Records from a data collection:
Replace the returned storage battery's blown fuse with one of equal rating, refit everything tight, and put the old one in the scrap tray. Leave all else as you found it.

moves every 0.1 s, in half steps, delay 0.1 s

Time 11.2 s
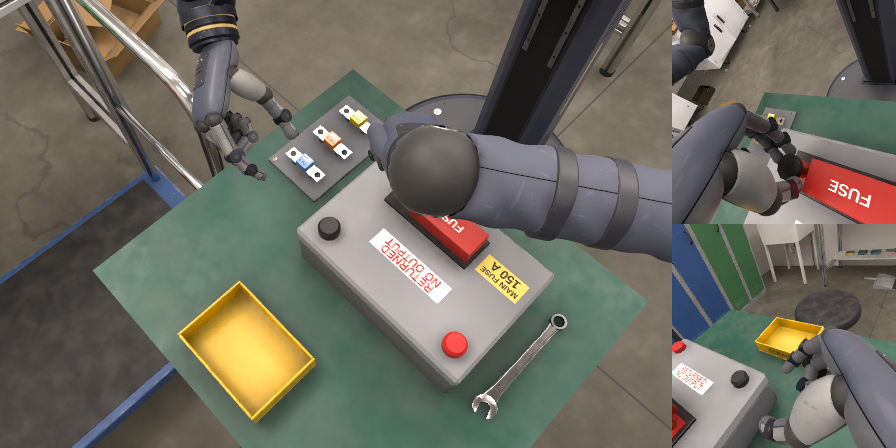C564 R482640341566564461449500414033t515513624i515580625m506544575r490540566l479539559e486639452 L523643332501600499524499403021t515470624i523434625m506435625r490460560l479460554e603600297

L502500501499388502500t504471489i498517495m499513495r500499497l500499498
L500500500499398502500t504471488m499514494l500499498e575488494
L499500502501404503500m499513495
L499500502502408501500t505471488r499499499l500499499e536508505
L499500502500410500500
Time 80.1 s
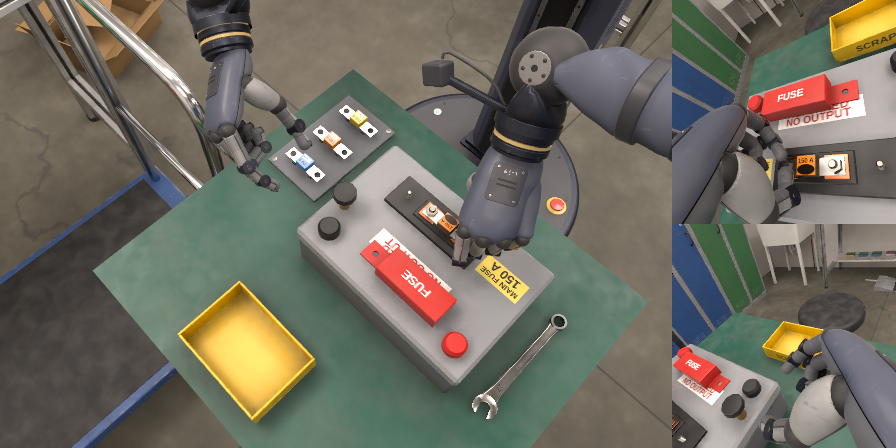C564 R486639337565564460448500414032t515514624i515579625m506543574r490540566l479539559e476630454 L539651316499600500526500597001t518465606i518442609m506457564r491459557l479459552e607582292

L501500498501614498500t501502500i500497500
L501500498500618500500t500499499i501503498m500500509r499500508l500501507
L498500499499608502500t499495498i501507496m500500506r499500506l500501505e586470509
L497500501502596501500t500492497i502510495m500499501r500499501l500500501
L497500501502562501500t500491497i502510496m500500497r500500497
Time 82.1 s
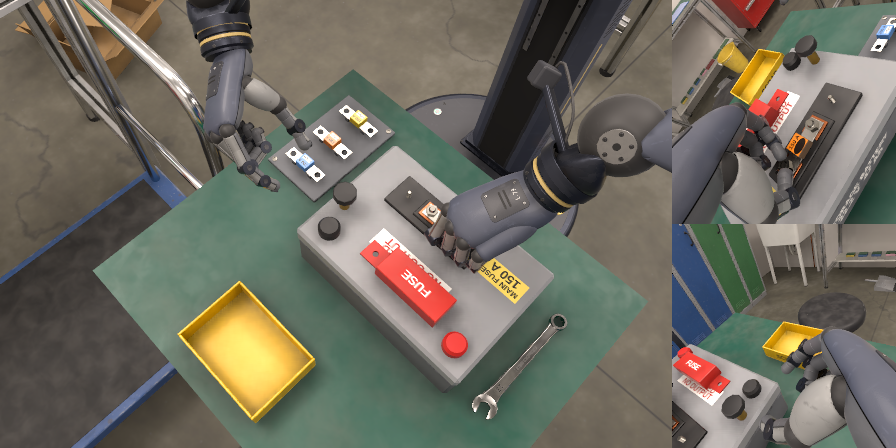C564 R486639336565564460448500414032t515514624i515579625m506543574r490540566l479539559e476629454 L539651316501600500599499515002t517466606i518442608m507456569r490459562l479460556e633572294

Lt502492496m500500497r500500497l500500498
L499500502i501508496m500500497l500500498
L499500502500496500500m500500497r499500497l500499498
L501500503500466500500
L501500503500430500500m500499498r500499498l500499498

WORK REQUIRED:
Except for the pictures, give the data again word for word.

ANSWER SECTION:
Replace the returned storage battery's blown fuse with one of equal rating, refit everything tight, and put the old one in the scrap tray. Leave all else as you found it.

moves every 0.1 s, in half steps, delay 0.1 s

Time 11.2 s
C564 R482640341566564461449500414033t515513624i515580625m506544575r490540566l479539559e486639452 L523643332501600499524499403021t515470624i523434625m506435625r490460560l479460554e603600297

L502500501499388502500t504471489i498517495m499513495r500499497l500499498
L500500500499398502500t504471488m499514494l500499498e575488494
L499500502501404503500m499513495
L499500502502408501500t505471488r499499499l500499499e536508505
L499500502500410500500
Time 80.1 s
C564 R486639337565564460448500414032t515514624i515579625m506543574r490540566l479539559e476630454 L539651316499600500526500597001t518465606i518442609m506457564r491459557l479459552e607582292

L501500498501614498500t501502500i500497500
L501500498500618500500t500499499i501503498m500500509r499500508l500501507
L498500499499608502500t499495498i501507496m500500506r499500506l500501505e586470509
L497500501502596501500t500492497i502510495m500499501r500499501l500500501
L497500501502562501500t500491497i502510496m500500497r500500497
Time 82.1 s
C564 R486639336565564460448500414032t515514624i515579625m506543574r490540566l479539559e476629454 L539651316501600500599499515002t517466606i518442608m507456569r490459562l479460556e633572294

Lt502492496m500500497r500500497l500500498
L499500502i501508496m500500497l500500498
L499500502500496500500m500500497r499500497l500499498
L501500503500466500500
L501500503500430500500m500499498r500499498l500499498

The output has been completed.